ARCHIVE: The A-Z Of Good Mental Health /You dont have to be famous

PENGUIN PAPERBACK LAUNCH PARTY

July 12th 2008
THE A-Z OF GOOD MENTAL HEALTH AND YOU DON’T HAVE TO BE FAMOUS TO HAVE MANIC DESPRESSION

Thanks to the wonderful Dr Tony Hughes for getting this event off the ground and to Jonathan Naes ofStand To Reason, the anti stigma charity for acting as our hosts. Two hundred and fifty people from the world of health, medicine, politics and media attended St Stephens Club in London’s St James Park. Finally, thanks to Stephen Fry for making such a funny and inspiring speech to everyone that night. 

IF ONLY YOU CAME OUT IN GREEN SPOTS

April 11th 2008

A-Z OF GOOD MENTAL HEALTH/ YOUDON’T HAVE TO BE FAMOUS TO HAVE MANIC DEPRESSION.

At long last the exciting ten pound paperback version is finally available and carries a very handsome and helpful index. This book is divided into three parts. The first is known as the manic dialogues and features live and extremely frank conversation between Dr Tony Hughes and Mr Jeremy Thomas regarding their hope, strength and experience regarding being ill with manic depression and other nefarious things but more importantly about getting better and their amusing relationship as doctor and patient over the last thirty years.  The second part features several manic depressives telling their interesting but wildly varying life stories. The remainder of the book is an A-Z of good mental health. This covers a multitude of topics from what sort of therapists are out there to best suggested musical remedies for depression to the importance of Baked Beans to Bulimia to Skunk to Alcohol and Sex Addiction. This down to earth and hopefully informative guide describes what something is, what it is not and what you can do about it. Best described by Stephen Fry as: ‘Everything you always wanted to know about mental health but were afraid to ask.’ 

Read reviews of The A-Z guide to good mental health / You don’t have to be famous to have manic depression

MOVING ON, MOVING BACK AND FORTH.

November 5th 2007

YOU DON’T HAVE TO BE FAMOUS TO HAVE MANIC DEPRESSION BUT IT HELPS BOOK/ SECRET LIFE OF A MANIC DEPRESSIVE STEPHEN FRY TV DOCUMENTARY

Continuing praise keeps coming in for the book from places as far away as Greece, Norway and Los Angeles. This entry salutes Dr Tony Hughes who was my co author in the book and was the man who had the original idea to make the documentary. Next time there will be a photo of him wearing a Father Christmas outfit. And once again congratulations to everyone all round for the documentary being nominated in the US for an Emmy award  and voted by Broadcast magazine as the most creative documentary of 2006.

IS PROCRASTINATON THE THIEF OF TIME?

LONDON AUGUST 5TH 2007

YOU DON’T HAVE TO BE FAMOUS TO HAVE MANIC DEPRESSION/ AN A-Z OF GOOD MENTAL HEALTH.

The book appears to be gaining popularity in the US and in particular in New York. A local publication now looks possible.

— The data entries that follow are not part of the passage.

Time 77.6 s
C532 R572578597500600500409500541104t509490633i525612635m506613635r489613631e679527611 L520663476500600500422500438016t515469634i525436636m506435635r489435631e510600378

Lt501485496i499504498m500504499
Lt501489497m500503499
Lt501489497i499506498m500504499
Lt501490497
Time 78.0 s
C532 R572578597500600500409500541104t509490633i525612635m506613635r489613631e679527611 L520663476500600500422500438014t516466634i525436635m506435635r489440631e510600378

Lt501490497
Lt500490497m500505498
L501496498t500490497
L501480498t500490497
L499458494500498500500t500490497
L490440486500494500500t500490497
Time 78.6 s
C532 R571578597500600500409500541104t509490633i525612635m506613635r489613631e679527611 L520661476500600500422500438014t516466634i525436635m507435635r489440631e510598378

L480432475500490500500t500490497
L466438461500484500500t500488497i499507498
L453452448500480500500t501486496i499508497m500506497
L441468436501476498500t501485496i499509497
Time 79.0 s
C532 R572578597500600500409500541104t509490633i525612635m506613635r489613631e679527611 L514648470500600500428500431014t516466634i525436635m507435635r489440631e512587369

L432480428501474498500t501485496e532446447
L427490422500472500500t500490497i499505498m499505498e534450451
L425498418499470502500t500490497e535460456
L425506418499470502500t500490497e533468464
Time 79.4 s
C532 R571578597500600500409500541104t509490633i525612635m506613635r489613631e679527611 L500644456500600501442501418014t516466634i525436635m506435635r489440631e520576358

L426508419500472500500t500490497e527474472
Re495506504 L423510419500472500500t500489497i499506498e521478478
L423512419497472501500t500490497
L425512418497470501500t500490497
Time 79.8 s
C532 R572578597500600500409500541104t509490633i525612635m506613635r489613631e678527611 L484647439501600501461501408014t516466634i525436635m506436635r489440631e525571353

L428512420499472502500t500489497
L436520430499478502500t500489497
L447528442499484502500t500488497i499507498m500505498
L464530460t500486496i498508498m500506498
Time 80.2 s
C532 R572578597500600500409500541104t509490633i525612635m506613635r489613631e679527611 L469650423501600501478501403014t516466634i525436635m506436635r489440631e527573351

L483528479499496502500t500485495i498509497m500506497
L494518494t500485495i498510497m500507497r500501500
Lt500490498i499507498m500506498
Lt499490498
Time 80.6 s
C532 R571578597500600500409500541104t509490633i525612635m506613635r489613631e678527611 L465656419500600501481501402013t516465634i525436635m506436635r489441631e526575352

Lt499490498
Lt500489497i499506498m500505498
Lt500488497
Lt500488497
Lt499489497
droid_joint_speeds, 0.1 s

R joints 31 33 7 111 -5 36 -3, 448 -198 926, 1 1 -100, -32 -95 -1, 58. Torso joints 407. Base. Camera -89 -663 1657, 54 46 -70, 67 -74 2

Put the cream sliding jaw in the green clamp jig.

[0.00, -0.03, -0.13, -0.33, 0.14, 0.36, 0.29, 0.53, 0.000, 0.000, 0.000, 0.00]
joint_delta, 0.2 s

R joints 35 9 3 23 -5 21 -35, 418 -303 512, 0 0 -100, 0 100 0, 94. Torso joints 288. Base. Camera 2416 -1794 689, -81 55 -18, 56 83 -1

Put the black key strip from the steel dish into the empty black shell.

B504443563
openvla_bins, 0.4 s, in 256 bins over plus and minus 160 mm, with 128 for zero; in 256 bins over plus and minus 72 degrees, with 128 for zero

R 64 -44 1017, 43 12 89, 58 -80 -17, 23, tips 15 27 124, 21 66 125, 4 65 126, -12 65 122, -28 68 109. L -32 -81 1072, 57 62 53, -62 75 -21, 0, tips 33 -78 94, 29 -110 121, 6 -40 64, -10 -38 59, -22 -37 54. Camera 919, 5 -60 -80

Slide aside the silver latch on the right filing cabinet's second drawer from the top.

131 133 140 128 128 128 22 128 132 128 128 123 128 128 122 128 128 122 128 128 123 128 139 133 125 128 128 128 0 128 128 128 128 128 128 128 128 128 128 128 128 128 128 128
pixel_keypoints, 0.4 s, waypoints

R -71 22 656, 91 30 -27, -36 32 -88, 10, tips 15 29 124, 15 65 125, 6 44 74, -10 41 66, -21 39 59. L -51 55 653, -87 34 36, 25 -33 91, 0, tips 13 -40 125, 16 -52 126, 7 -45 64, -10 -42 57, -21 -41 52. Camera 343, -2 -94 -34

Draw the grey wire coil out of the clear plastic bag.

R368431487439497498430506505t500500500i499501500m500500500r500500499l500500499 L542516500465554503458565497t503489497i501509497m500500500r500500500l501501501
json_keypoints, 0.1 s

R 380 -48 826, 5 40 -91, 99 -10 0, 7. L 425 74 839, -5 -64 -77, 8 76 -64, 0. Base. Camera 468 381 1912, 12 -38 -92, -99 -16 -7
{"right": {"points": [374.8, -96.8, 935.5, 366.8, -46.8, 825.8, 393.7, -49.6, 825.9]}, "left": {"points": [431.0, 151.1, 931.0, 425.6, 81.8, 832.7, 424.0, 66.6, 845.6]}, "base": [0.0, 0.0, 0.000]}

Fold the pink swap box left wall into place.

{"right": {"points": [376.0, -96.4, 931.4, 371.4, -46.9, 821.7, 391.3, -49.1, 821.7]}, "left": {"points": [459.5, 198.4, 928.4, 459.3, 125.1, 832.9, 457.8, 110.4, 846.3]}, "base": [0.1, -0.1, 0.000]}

Meanwhile in the UK, discussions have taken place to change the title of the book so that it incorporates the words bi-polar. Response from the front line indicates that more people relate to the expression bi-polar than manic depressive. So as much as we prefer the MD description, the book title will be changed in time for the new mass paperback edition to be published next year.

May 13th 2007

BE SURE TO CHEW BEFORE YOU SPEAK

YOU DON’T HAVE TO BE FAMOUS TO HAVE MANIC DEPRESSION

If you missed the special paperback edition of the above issued by Michael Joseph in March, all is not lost!  Penguin’s mass paperback is now set for release in mid-October.

1st September 06

YOU DON’T HAVE TO BE FAMOUS TO HAVE MANIC DEPRESSION/AN INSIDER’S GUIDE TO MENTAL HEALTH.

This book was co written with my friend Dr Tony Hughes and was first published by Michael Joseph/Penguin in September 2006.  It is being published in a less expensive paperback version in March this year.

I was inspired to write the book having acted with Tony Hughes as conceivers and creators of the BBC TV documentary: Stephen Fry-A secret life of a manic depressive.

Put simply, I decided that if British people thought it acceptable to discuss colonic irrigation over the dinner table, then the subject of mental health and manic depression should be discussed also.

In the next ten days a few pages will be added to this section of the site to explain how we came to write the book, who else helped and the difficulties and laughs we encountered on the way.